Надо сказать, что наиболее мощные, наиболее невыносимые тексты Шаламова, такие как рассказ «Прокажённые», действительно рисуют запредельный мир. Ну, там двое заключённых, оба больные проказой, он и она. И вот они прячутся, у них любовь начинается, они живут под полом медицинского барака. И когда из этого подполья их извлекают — они голые, белые и блестящие, как черви, от переродившейся уже на них коже. Это так страшно! Это так зловонно, тошнотворно! Вся проза Шаламова пронизана таким духом омерзения к жизни, к человеку, ко всему! Это благотворно, наверное, для читателя, но увидеть хоть что-то благотворное в самом процессе проживания этой жизни действительно невозможно.

Для Шаламова… Понимаете, он не видит ничего трогательного в том, что двое прокажённых любят друг друга и находят последнюю опору друг в друге. Для него больной, да ещё и заключённый, да ещё и прокажённый… Может быть, для Демидова это было бы каким-то символом бессмертия человеческих чувств. А для Шаламова вся жизнь — это проказа, смертельная болезнь, передающаяся половым путём; человек — это то, что оскверняет землю. И вот так бы я рискнул его интерпретировать. Можно сказать, что это совершенно атеистическая концепция, а можно сказать, что скорее — аскетически-религиозная. Может быть, и так.
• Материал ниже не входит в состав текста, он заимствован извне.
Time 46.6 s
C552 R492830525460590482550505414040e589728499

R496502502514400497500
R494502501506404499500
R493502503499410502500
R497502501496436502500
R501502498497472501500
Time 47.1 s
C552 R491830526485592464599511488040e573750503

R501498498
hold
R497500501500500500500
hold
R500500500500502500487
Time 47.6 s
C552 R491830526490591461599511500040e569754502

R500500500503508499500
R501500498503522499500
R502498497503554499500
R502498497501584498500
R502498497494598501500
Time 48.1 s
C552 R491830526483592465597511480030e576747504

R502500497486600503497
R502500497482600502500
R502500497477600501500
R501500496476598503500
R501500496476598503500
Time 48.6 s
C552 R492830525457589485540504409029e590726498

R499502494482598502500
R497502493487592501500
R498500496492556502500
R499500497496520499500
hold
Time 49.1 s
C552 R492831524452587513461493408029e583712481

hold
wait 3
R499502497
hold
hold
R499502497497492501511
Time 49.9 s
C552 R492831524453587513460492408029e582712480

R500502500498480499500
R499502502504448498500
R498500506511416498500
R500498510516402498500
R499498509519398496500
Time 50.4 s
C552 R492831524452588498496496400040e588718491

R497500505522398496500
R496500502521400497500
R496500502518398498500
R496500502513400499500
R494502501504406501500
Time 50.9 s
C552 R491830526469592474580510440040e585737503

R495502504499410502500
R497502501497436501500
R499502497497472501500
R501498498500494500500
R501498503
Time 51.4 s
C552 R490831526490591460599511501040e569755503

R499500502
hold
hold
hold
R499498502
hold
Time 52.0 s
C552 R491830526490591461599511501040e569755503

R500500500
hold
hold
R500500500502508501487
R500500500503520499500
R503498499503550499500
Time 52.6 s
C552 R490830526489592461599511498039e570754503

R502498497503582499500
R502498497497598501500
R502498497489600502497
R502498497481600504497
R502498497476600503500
И пятый пункт, который кажется мне у Шаламова особенно важным и значительным: Шаламов, наверное, единственный в XX веке русский писатель, который абсолютно твёрдо и категорично ненавидит блатной мир. Заигрывать с криминальными структурами и криминальной тематикой, начиная с Есенина, которого Шаламов очень не любит, — это было таким мощным источником самоподзавода лирического. И действительно, блатная тематика постоянно фигурирует у очень многих и поэтов, и прозаиков, и просто общественных деятелей. В блатных видят какую-то верность кодексу, какую-то своеобразную красоту, храбрость. Вот Демидов тот же, например: «Самые храбрые — блатные. Они ничем не дорожат».

Шаламов развенчивает эту легенду. Для него девиз блатного: «Умри ты сегодня, а я — завтра». Правил никаких, принципов никаких. И вот этот блатной, который там играет со щенком, говорит «Вот сердце у него как бьётся» и знает, что он сейчас этого щенка будет варить, вот этот ласковый садист, — это самый страшный образ. Шаламов разоблачил блатных, я бы сказал, физиологически. И он, конечно, доказывает, что они не люди, что это не людской отряд. Среди прокажённого человечества это самые прокажённые.

И вот его очерки преступного мира, очерки блатного мира, описания «сучьей войны» — это гениальные страницы! Потому что всё, что продиктовано ненавистью, — оно выходит за рамки обычной литературы и становится сверхлитературой. И отцом этой сверхлитературы, документальной прозы, конечно, был не Адамович (хотя тоже замечательный писатель), а Шаламов, который сумел написать сверхпрозу XX века, и потому — Царствие ему небесное.

А мы услышимся с вами через неделю, а через две недели увидимся. Пока!